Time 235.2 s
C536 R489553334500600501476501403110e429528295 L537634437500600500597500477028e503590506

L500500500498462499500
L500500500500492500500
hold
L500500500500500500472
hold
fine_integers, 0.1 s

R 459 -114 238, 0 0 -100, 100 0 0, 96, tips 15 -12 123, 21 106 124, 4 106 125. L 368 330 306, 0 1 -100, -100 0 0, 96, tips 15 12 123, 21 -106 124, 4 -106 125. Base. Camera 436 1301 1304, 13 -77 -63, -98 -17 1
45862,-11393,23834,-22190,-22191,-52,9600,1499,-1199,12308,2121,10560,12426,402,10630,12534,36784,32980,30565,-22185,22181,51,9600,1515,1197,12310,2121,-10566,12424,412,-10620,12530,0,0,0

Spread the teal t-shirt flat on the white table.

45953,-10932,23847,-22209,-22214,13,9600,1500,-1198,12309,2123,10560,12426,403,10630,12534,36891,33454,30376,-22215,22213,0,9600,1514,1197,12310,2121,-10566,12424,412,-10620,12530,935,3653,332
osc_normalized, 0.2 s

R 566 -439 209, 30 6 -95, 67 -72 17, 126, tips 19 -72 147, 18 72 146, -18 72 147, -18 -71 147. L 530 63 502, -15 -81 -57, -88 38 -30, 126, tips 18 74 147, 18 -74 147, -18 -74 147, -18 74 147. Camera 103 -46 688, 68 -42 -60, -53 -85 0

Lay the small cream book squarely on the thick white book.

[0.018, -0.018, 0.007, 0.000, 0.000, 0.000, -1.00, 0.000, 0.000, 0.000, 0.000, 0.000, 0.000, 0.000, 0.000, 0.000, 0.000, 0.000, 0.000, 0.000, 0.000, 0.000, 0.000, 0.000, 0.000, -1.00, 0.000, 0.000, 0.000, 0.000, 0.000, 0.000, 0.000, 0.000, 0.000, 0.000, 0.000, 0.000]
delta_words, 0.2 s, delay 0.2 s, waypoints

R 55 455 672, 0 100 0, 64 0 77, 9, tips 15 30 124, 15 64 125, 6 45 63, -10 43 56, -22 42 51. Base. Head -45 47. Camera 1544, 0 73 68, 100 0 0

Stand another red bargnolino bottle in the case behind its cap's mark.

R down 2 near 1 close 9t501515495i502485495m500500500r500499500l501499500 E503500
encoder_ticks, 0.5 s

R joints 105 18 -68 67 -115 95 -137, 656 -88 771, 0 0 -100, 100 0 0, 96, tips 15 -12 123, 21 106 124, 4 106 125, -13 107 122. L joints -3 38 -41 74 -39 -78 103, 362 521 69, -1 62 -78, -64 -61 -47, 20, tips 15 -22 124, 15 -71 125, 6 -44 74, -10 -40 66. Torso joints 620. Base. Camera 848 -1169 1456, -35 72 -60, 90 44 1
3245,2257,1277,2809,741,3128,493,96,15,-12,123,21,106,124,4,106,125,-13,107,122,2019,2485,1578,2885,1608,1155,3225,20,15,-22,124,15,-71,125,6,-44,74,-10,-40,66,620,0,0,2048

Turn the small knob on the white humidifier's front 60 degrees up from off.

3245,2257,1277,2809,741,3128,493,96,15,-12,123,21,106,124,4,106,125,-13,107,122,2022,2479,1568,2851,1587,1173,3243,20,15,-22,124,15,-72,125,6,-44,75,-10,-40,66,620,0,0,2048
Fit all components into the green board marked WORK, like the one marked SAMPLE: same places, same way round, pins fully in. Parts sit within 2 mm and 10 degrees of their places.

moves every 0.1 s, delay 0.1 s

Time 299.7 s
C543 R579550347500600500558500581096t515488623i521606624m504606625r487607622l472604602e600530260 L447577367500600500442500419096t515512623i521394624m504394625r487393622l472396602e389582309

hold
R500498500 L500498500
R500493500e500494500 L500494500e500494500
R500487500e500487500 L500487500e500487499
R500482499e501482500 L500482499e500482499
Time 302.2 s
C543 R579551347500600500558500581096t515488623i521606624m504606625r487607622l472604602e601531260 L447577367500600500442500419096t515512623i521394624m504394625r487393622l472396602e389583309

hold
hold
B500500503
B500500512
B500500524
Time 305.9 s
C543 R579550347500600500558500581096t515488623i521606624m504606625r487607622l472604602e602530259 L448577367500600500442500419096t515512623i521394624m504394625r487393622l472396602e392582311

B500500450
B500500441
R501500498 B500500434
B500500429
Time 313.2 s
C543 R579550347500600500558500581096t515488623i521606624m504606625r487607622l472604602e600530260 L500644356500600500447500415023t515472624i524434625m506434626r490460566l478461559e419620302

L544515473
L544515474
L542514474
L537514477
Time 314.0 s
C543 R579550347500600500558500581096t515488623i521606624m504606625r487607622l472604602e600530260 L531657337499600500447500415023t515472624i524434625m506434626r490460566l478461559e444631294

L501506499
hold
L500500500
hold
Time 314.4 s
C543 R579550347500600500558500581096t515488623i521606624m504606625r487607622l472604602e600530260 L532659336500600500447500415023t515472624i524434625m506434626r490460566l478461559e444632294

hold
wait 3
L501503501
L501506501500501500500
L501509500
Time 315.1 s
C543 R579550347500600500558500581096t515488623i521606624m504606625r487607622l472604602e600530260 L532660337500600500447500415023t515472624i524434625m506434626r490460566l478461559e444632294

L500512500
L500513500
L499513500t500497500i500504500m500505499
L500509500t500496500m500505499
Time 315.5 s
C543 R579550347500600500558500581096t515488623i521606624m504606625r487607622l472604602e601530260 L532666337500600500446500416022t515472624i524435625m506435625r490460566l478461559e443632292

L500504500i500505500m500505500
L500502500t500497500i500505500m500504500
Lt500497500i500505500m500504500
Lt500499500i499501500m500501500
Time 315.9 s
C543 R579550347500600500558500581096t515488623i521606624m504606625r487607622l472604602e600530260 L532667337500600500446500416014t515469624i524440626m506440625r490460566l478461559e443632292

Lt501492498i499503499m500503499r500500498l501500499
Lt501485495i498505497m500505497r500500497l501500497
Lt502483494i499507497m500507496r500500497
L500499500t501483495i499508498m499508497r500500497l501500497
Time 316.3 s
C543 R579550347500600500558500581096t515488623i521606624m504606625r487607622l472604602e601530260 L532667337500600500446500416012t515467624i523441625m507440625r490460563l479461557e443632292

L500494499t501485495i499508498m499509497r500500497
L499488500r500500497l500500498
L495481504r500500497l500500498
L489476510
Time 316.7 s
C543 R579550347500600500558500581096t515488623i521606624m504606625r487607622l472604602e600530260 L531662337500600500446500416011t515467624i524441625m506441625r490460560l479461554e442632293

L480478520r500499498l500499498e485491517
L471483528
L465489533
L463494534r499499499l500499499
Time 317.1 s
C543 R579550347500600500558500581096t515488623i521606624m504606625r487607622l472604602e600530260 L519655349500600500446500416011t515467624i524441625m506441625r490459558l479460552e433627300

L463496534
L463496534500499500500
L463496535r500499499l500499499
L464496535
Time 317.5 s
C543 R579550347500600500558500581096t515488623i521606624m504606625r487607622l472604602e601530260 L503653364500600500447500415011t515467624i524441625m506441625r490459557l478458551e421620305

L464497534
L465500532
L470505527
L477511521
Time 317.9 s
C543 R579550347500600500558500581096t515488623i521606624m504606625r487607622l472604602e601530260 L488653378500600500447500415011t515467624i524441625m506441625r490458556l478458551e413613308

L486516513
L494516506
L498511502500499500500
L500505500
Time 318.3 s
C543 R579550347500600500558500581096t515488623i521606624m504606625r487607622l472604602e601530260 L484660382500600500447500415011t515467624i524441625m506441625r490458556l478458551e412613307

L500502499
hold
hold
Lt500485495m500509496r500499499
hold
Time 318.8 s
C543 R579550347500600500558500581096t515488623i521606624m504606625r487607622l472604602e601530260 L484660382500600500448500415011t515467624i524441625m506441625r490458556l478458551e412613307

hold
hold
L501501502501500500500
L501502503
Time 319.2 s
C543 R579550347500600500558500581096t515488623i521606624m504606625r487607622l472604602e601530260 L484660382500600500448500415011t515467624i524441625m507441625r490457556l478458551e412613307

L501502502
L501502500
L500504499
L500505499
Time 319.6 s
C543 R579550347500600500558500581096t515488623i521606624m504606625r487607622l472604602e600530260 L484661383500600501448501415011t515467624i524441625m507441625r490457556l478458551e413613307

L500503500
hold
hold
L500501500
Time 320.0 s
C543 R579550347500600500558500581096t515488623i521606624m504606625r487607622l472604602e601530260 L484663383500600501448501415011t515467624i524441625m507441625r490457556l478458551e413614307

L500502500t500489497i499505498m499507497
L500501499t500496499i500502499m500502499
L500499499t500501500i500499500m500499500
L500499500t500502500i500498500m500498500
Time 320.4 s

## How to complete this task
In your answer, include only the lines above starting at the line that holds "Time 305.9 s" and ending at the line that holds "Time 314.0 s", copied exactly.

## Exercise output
Time 305.9 s
C543 R579550347500600500558500581096t515488623i521606624m504606625r487607622l472604602e602530259 L448577367500600500442500419096t515512623i521394624m504394625r487393622l472396602e392582311

B500500450
B500500441
R501500498 B500500434
B500500429
Time 313.2 s
C543 R579550347500600500558500581096t515488623i521606624m504606625r487607622l472604602e600530260 L500644356500600500447500415023t515472624i524434625m506434626r490460566l478461559e419620302

L544515473
L544515474
L542514474
L537514477
Time 314.0 s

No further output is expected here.